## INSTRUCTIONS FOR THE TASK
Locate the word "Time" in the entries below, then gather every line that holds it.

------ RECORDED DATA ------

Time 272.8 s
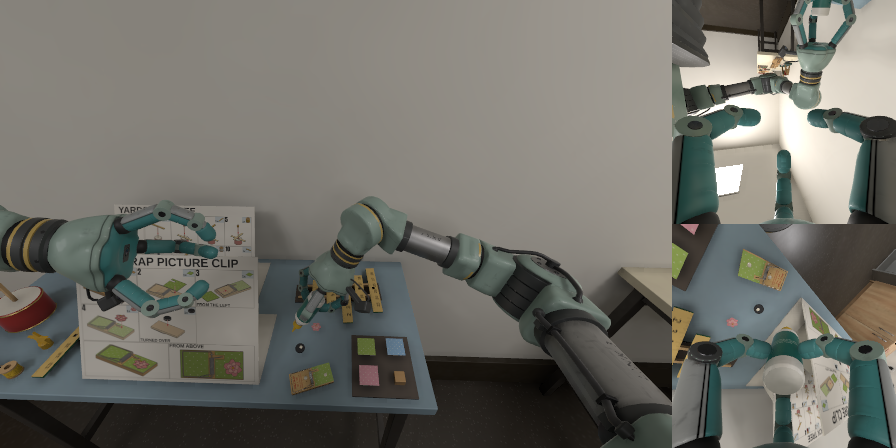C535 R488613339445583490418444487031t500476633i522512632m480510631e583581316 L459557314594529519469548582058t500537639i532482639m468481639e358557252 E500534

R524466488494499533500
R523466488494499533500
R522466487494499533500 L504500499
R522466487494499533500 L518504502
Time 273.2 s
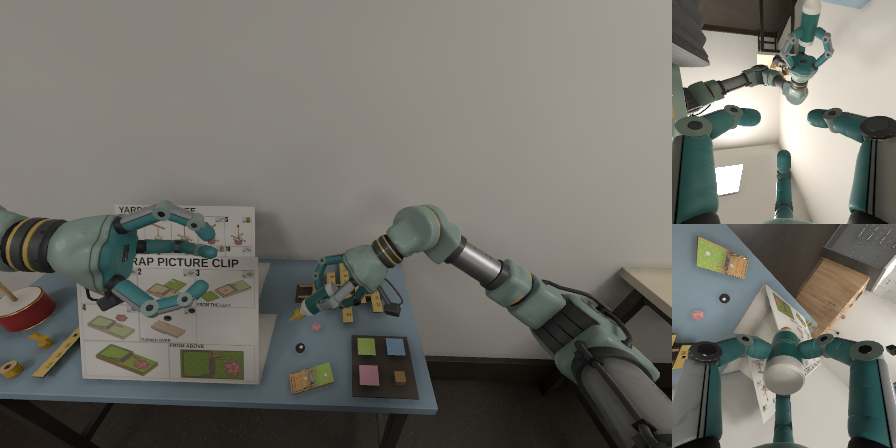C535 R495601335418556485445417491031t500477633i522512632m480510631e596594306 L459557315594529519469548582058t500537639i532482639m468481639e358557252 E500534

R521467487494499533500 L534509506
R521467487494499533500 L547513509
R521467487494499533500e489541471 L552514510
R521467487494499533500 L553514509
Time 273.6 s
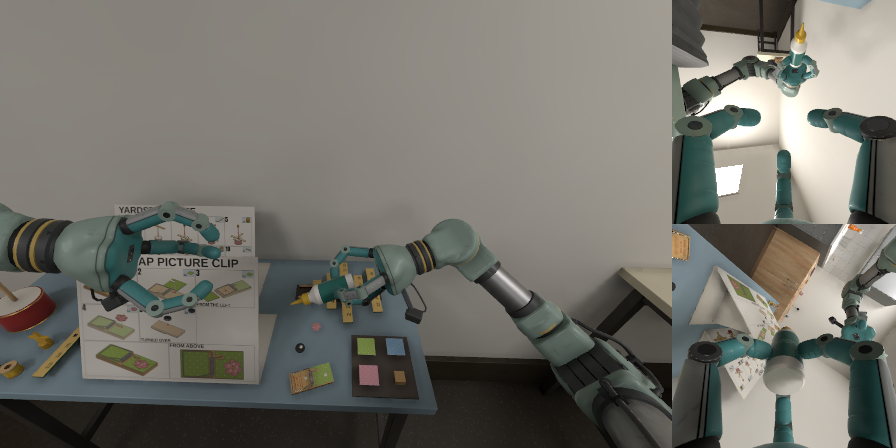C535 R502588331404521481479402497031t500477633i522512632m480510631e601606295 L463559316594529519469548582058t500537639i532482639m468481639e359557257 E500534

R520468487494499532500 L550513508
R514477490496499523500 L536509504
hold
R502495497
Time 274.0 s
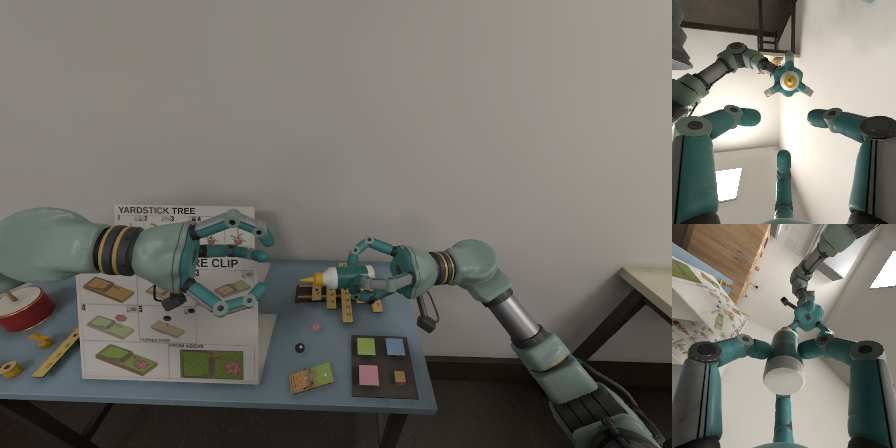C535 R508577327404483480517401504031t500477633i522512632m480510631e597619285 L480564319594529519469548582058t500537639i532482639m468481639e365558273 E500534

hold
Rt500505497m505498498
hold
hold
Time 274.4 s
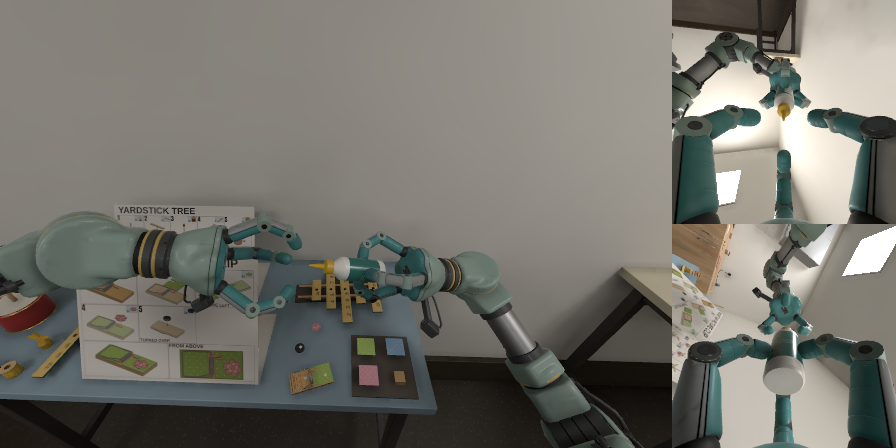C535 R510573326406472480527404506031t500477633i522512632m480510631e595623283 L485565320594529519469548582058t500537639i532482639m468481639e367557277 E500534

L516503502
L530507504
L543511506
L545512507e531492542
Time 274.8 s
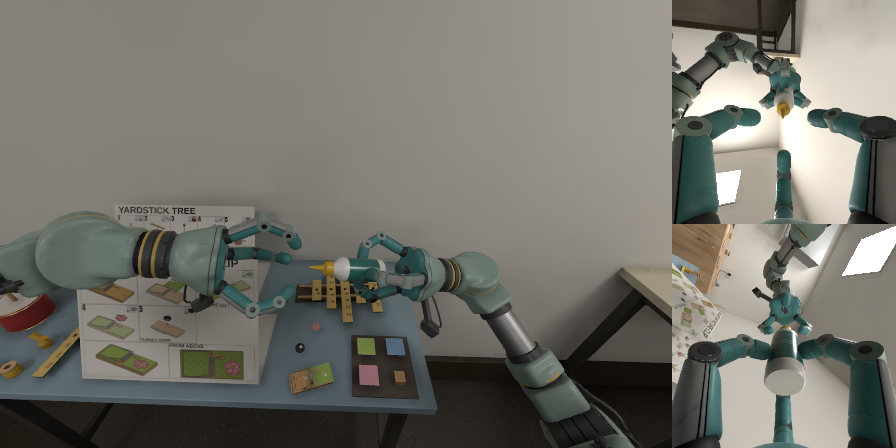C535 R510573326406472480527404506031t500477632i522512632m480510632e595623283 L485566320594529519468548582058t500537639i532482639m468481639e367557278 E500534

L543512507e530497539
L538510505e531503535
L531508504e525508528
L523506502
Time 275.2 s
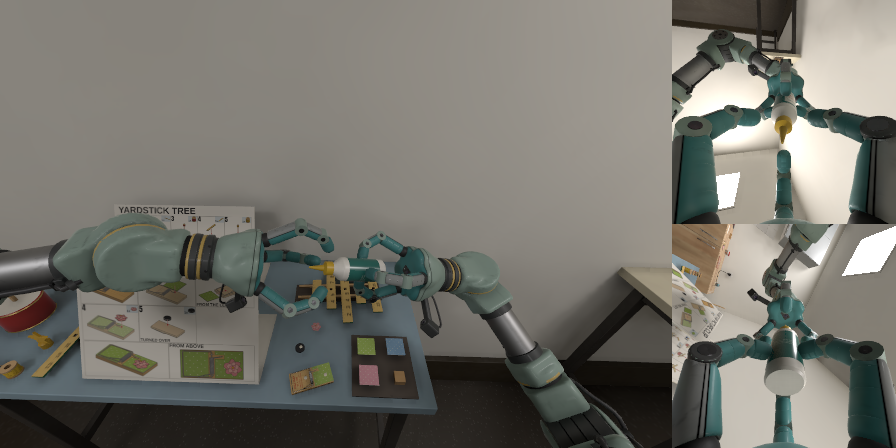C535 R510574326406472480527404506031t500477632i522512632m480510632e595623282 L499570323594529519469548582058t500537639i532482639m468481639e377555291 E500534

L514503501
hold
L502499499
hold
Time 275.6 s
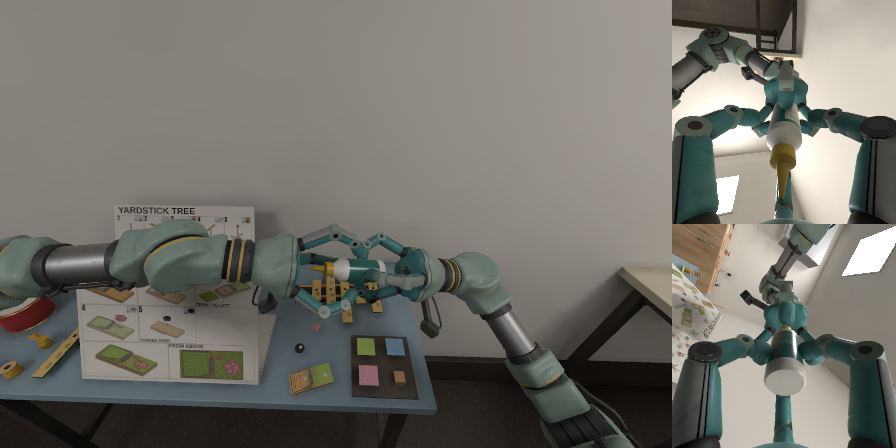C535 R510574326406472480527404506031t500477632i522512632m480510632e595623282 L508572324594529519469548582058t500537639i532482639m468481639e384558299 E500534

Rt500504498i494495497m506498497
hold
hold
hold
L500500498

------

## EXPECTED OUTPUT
Time 272.8 s
Time 273.2 s
Time 273.6 s
Time 274.0 s
Time 274.4 s
Time 274.8 s
Time 275.2 s
Time 275.6 s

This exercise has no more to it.